Because the way I remember it, technical people hated it with a passion, from its design to its implementation.

In fact, the most popular JS projects have always been to avoid writing ES5, its DOM API, or depending of one of its implementation:

- scriptaculous: we hate even the basic types, so we monkey patch our own code into it.

- jquery: don't use any of the language paradigms and use ones from Lisp and Haskell. Avoid "this". Don't touch the DOM. In fact, don't code, just make a few calls and pass parameters. And we rewrite the whole damn browser API to avoid incompatibilities.

- GWT: write JS from Java.

- underscore and co: let's rewrite typeof, the equality sign and array manipulation methods. And provide an stdib for god sake.

- coffeescript: we like Python and ruby but must do JS.

- React: HTML in JS now please. And magic DOM. Oh, and prototyping is horrible, lets use classes. And we strongly advice immutability, but do what you please...

- webpack and babel: ES6 and 7 are not here yet, but ES5 is so bad we will setup an entire ecosystem dedicated to make believe they are. Also pretend import works like in other languages.

- typescript: ok, we were wrong, ES7 is not enough. Not nearly enough. Please make intellisense works.

Now, in 2020, JS is finally not so horrible to work with. You can use map(), () => and "..." and fake namespaces. Which is amazing to access the crazy cool plateforms that the modern browsers and the web are.

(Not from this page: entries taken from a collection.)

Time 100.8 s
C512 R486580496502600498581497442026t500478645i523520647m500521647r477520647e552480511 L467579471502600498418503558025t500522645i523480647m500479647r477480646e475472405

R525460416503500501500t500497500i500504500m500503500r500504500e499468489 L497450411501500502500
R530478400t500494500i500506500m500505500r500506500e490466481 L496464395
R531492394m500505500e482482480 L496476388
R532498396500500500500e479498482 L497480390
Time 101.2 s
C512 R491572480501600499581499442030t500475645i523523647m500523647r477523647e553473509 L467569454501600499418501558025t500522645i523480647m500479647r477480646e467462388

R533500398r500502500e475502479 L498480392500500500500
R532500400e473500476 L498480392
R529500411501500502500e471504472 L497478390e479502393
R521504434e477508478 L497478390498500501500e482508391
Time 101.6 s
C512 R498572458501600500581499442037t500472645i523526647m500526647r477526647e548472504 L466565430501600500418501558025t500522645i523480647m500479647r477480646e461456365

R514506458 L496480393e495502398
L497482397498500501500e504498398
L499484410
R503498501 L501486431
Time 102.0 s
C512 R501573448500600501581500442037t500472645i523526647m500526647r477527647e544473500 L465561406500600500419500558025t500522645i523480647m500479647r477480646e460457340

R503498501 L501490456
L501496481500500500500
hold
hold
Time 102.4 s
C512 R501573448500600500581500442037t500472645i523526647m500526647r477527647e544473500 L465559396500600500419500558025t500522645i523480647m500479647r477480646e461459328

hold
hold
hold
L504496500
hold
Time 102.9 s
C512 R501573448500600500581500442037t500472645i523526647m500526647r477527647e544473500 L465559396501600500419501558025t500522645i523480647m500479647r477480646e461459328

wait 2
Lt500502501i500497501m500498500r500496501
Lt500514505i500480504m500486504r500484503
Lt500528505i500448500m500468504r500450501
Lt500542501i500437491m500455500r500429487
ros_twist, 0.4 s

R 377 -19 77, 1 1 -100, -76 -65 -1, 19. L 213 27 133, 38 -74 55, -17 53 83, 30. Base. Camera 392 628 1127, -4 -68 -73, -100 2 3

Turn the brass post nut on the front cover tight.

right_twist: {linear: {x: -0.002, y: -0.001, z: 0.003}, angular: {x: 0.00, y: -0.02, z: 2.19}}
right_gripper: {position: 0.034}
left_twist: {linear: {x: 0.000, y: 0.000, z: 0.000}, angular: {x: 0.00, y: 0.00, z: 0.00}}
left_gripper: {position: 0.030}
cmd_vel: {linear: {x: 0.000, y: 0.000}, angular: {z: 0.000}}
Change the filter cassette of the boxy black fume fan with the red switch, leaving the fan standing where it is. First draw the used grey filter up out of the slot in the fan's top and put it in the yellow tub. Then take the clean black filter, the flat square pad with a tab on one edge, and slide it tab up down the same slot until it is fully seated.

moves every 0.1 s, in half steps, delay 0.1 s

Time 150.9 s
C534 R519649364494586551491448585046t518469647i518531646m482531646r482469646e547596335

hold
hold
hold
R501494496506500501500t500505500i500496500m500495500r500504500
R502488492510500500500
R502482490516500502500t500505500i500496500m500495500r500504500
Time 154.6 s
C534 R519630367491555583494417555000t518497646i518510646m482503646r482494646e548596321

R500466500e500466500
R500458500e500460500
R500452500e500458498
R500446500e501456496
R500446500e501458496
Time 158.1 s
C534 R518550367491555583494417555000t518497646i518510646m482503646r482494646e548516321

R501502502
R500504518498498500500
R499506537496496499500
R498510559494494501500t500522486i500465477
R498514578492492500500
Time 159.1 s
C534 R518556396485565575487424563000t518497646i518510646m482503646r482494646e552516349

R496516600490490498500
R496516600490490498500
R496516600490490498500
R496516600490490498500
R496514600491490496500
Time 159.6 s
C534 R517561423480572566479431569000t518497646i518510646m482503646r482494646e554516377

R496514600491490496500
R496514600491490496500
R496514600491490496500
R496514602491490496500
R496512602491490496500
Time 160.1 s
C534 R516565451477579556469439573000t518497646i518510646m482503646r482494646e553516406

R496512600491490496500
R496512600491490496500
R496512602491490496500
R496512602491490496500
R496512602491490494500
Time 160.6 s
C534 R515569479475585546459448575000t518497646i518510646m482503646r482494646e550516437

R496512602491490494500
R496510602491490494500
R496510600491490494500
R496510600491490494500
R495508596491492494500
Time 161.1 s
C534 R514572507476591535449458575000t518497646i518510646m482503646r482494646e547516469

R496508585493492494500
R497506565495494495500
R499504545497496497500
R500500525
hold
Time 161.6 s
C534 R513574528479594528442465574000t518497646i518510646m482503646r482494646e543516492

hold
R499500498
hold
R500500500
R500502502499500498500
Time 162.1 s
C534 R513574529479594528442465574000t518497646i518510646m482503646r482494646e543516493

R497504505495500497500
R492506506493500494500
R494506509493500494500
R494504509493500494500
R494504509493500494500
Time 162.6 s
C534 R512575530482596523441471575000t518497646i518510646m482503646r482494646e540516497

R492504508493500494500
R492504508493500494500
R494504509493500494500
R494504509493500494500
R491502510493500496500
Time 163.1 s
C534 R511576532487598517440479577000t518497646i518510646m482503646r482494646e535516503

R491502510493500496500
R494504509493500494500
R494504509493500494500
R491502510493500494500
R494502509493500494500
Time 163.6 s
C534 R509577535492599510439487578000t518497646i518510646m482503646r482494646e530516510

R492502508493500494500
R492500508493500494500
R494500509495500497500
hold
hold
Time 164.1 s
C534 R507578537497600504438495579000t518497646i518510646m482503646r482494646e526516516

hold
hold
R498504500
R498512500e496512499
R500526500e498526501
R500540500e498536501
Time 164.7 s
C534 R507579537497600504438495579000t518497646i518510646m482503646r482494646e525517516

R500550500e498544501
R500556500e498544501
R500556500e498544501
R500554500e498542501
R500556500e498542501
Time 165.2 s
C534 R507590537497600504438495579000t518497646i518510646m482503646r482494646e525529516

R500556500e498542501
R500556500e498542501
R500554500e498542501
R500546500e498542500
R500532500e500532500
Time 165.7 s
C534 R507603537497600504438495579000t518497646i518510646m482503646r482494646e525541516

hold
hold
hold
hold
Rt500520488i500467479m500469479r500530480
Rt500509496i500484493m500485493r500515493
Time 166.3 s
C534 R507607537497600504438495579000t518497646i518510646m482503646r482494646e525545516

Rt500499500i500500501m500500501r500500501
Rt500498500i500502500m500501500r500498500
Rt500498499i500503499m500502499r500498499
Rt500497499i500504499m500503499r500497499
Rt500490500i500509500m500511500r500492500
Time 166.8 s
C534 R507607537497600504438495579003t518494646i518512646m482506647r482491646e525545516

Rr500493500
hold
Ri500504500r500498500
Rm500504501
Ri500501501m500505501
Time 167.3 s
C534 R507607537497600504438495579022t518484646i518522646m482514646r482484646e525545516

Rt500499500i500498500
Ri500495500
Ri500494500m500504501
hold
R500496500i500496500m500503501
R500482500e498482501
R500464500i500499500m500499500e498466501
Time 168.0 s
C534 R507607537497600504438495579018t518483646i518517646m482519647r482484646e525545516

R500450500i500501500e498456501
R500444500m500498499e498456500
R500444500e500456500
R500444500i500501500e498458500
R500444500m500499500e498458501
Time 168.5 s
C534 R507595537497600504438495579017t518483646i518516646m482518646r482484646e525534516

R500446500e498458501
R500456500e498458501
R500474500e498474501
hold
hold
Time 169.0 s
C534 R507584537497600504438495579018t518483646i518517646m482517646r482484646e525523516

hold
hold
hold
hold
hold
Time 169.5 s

So I guess, in a way, this quote from the AOL guy was true.

5 comments

JavaScript has a very high learning curve. But it becomes great once you are fluent. When manipulating the DOM it kinda sucks that you can't just monkey-path attributes, you have to use el.setAttribute. The DOM is also very slow. But the DOM do a lot of work - ever tried to make your own UI framework from scratch only using low level GUI calls? z-index, styling with CSS, screen-reader support, etc.
> The DOM is also very slow.

https://news.ycombinator.com/item?id=22391509

> I still have people argue with me that the DOM is slow even though all the evidence and browser vendors claim updates to the DOM is simply switching a bit in memory. In other words many web developers have utterly no idea how their platform works.

I guess not much has changed in 25 years. Most developers still fear the language, have no idea how it works, and will do everything in their power to pretend this language is some other language.

> ever tried to make your own UI framework from scratch only using low level GUI calls? z-index, styling with CSS, screen-reader support, etc.

https://news.ycombinator.com/item?id=22321333

I meant creating a GUI from scratch. Creating a GUI using the DOM is easy. Working with the DOM overall is simple. What I mean is that the DOM do so much work for us (that we take for granted).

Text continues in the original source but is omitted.